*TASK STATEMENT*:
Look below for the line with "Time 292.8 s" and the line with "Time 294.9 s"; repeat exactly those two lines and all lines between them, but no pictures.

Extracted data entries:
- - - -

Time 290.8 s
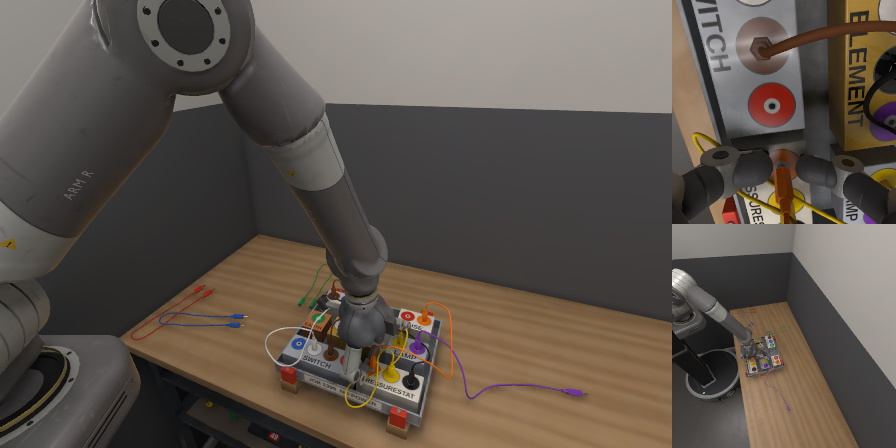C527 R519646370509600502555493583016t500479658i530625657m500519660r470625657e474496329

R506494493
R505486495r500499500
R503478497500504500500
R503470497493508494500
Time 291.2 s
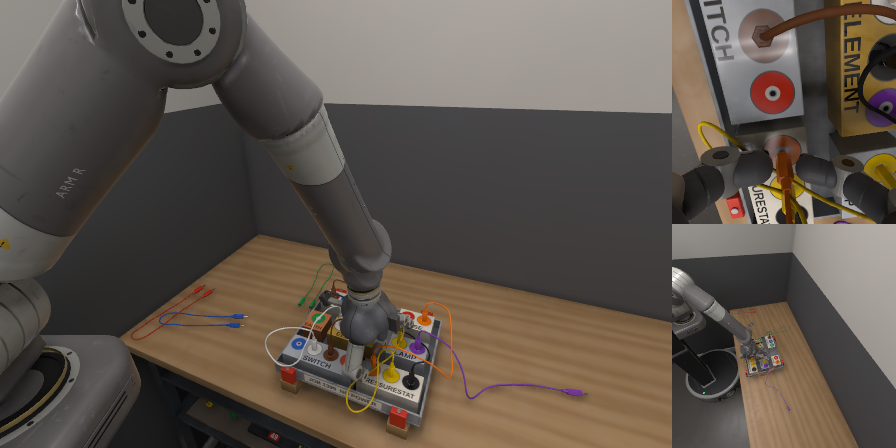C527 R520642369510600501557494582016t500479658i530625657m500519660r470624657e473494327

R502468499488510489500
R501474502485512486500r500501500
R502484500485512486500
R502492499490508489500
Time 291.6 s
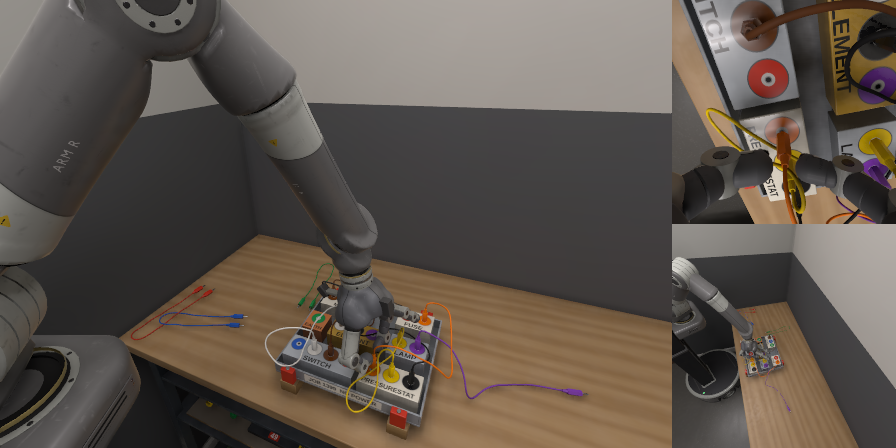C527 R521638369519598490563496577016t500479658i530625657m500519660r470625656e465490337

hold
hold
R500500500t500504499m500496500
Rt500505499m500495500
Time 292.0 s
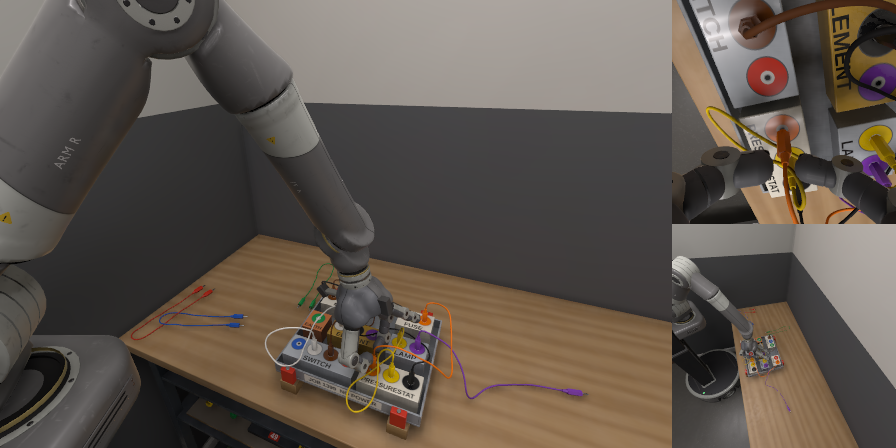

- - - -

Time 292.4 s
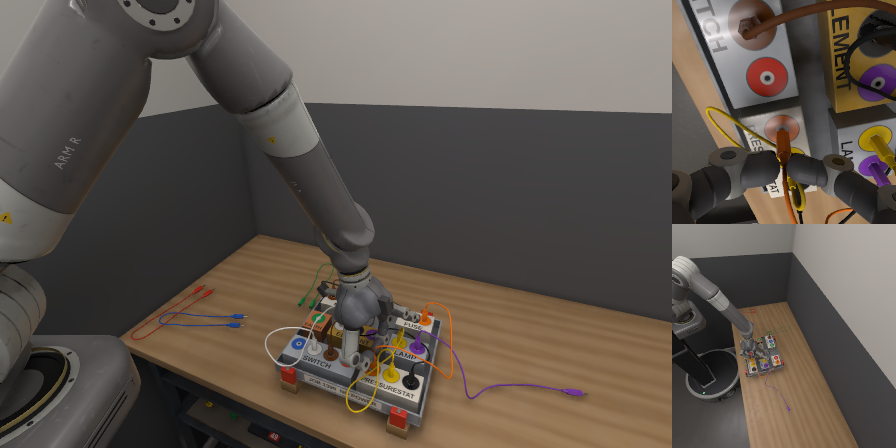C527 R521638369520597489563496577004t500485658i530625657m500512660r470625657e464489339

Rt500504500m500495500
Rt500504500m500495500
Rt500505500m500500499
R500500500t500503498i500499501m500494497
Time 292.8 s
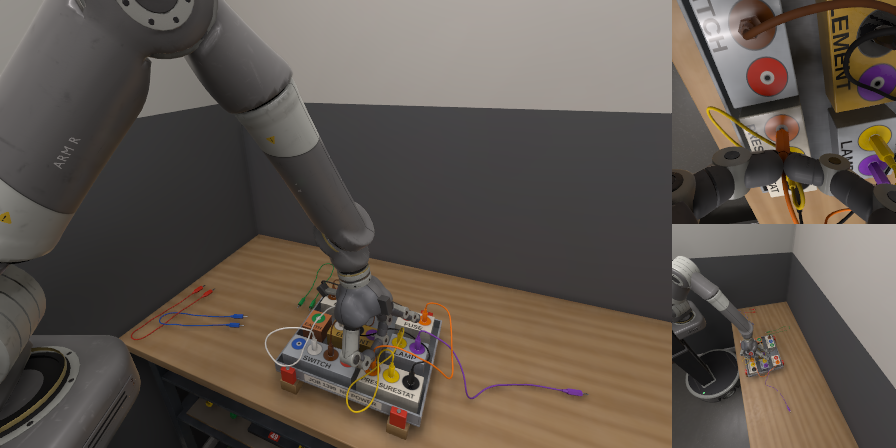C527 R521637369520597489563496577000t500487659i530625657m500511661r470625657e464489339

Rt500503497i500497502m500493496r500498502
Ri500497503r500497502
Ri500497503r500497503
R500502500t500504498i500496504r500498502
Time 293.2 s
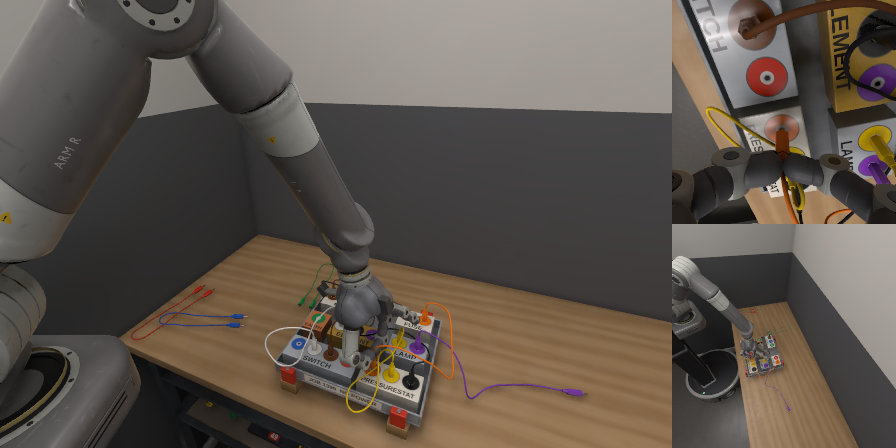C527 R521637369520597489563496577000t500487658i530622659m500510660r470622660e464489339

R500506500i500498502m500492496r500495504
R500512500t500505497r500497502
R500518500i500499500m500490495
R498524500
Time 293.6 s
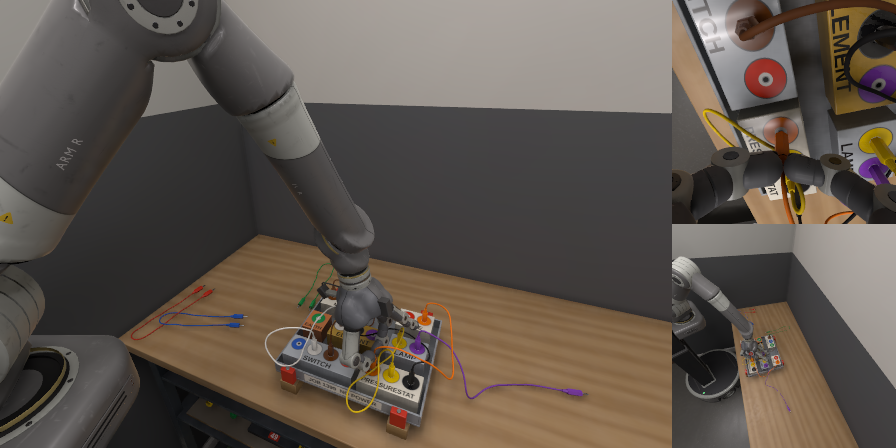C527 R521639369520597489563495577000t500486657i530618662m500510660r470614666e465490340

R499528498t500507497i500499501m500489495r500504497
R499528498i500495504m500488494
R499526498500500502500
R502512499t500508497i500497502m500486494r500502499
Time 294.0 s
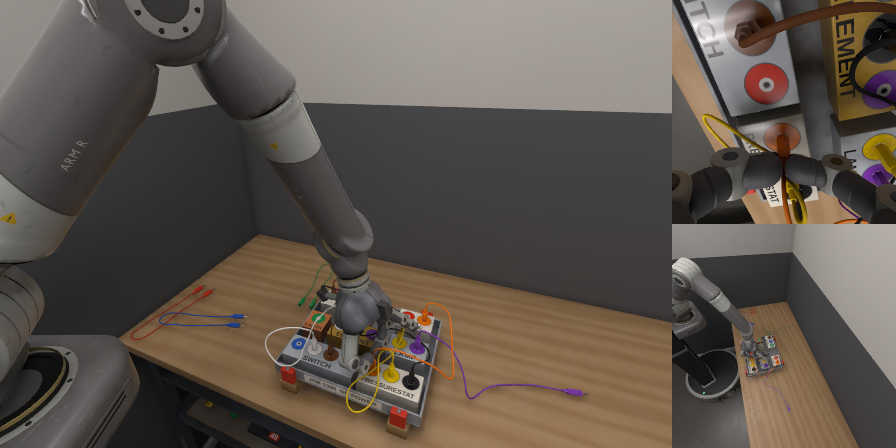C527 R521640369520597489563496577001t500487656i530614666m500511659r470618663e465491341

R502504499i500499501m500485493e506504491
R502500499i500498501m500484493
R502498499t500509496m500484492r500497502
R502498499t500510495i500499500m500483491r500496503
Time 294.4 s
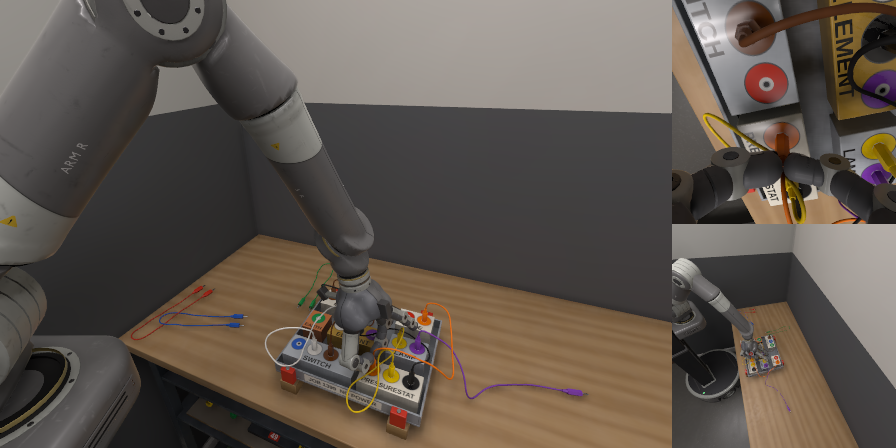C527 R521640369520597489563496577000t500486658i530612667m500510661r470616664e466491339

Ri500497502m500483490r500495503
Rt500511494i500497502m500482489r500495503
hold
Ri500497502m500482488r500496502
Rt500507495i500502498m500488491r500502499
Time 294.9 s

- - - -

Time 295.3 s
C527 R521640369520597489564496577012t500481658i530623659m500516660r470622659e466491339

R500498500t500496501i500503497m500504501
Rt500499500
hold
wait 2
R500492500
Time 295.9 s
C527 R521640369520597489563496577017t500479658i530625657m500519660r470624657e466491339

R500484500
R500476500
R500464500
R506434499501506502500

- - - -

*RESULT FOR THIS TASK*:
Time 292.8 s
C527 R521637369520597489563496577000t500487659i530625657m500511661r470625657e464489339

Rt500503497i500497502m500493496r500498502
Ri500497503r500497502
Ri500497503r500497503
R500502500t500504498i500496504r500498502
Time 293.2 s
C527 R521637369520597489563496577000t500487658i530622659m500510660r470622660e464489339

R500506500i500498502m500492496r500495504
R500512500t500505497r500497502
R500518500i500499500m500490495
R498524500
Time 293.6 s
C527 R521639369520597489563495577000t500486657i530618662m500510660r470614666e465490340

R499528498t500507497i500499501m500489495r500504497
R499528498i500495504m500488494
R499526498500500502500
R502512499t500508497i500497502m500486494r500502499
Time 294.0 s
C527 R521640369520597489563496577001t500487656i530614666m500511659r470618663e465491341

R502504499i500499501m500485493e506504491
R502500499i500498501m500484493
R502498499t500509496m500484492r500497502
R502498499t500510495i500499500m500483491r500496503
Time 294.4 s
C527 R521640369520597489563496577000t500486658i530612667m500510661r470616664e466491339

Ri500497502m500483490r500495503
Rt500511494i500497502m500482489r500495503
hold
Ri500497502m500482488r500496502
Rt500507495i500502498m500488491r500502499
Time 294.9 s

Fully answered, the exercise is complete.